Did my little reader miss getting Hartshorned? Did they miss getting licked in the ass by cold crunchy ice? Come
on, now, pull your pants down. Come on pull em down. Oh come on, don't be shy. Pull them down.
Come on babe... PULL EM DOWN, MY TONGUE IS TWITCHING. I'VE HAD NO MATH FOR A
FORTNIGHT, OR RATHER, A WEEK, WHICH IS A FORTNIGHT IN HARTSHORNED YEARS. OR
RATHER, I'VE HAD "MATH" MERELY IN THE FORM OF 12 CASES OF SYSTEMS OF LINEAR
EQUATIONS. "Stop sexually harrassing your readers because you're frustrated at math." I SAID PULL
DOWN YOUR FUCKING PANTS, YOU PRUDE. MY TONGUE IS COLD. I NEED WARMTH.
*PANT PANT PANT* GIVE. ME. YOUR. BUTTTTTTTTTTTTTTTTTTTTTTTTTTTTTTTTTTTTTTTT.
This blog, I would say, has been a success. Well I just ruined it with the last paragraph, but it was riding out pretty
well until then. No, no, really. I don't mean to sound egotistical here, but the accountability has done wonders for
my hair. The bags under my eyes have turned pink, and I've moved a couple of hops down the cycloid of ambiguous
progress. Mmmm, you see, it's just that... you know, I'm hitting the cusp. The downward edge of
the cusp. That is to say, I am about to "bounce off", back up, like a phoenix, but you know, I'm a
little before that moment. You have to deal with the periodic dumps. After all, you are you. Yuck.
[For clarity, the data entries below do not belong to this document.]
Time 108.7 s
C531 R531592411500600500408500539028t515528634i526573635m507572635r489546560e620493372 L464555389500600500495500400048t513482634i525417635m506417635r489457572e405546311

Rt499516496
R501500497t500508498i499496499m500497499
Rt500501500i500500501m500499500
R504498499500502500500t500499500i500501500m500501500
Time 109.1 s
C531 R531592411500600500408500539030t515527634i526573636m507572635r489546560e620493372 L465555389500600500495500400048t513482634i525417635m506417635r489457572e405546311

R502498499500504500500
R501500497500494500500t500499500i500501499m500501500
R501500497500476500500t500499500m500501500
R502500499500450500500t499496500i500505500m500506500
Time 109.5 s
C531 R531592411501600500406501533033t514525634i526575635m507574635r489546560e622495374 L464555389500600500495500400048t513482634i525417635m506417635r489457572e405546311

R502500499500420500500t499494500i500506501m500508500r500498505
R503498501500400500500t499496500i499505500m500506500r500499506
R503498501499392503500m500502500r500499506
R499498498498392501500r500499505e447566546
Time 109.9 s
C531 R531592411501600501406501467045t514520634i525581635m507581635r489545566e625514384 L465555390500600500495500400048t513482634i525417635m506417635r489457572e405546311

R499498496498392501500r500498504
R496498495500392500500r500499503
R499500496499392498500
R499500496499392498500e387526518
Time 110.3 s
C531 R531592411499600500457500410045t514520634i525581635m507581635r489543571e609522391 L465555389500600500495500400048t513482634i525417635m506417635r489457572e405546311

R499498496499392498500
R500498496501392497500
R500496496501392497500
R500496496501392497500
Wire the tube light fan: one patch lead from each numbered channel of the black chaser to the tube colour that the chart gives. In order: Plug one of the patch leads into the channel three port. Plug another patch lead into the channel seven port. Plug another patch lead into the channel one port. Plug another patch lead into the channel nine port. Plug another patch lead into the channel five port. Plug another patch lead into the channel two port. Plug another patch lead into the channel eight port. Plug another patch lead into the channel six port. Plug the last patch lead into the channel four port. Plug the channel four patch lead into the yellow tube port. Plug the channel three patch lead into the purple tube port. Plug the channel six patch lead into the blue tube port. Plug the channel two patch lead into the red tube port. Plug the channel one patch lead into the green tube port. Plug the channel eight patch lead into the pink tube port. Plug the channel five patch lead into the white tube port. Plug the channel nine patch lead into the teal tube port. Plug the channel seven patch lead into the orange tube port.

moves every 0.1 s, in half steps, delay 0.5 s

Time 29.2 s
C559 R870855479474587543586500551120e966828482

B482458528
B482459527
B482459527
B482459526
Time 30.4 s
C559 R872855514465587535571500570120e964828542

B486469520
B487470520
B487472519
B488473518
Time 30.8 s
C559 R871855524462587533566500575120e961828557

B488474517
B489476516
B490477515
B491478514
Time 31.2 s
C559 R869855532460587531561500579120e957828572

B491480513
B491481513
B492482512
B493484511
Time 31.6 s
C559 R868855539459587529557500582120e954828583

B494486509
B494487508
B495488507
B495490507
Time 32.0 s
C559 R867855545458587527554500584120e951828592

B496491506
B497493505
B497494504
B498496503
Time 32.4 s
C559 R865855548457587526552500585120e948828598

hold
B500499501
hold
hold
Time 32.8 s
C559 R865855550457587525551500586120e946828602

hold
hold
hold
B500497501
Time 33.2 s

Listen: You know what I believe? The "procrastination
master" deserves as much credit as the hard worker. What exactly does it take, to master procrastination? To be an expert in failure? One has try and try
again. The undisciplined little one doesn't know when to give up. You have to give some respect to that. Yes, this blog has been a success. Because, as we all know, the purpose of this blog is
not to get better, but to get worse. Let us begin.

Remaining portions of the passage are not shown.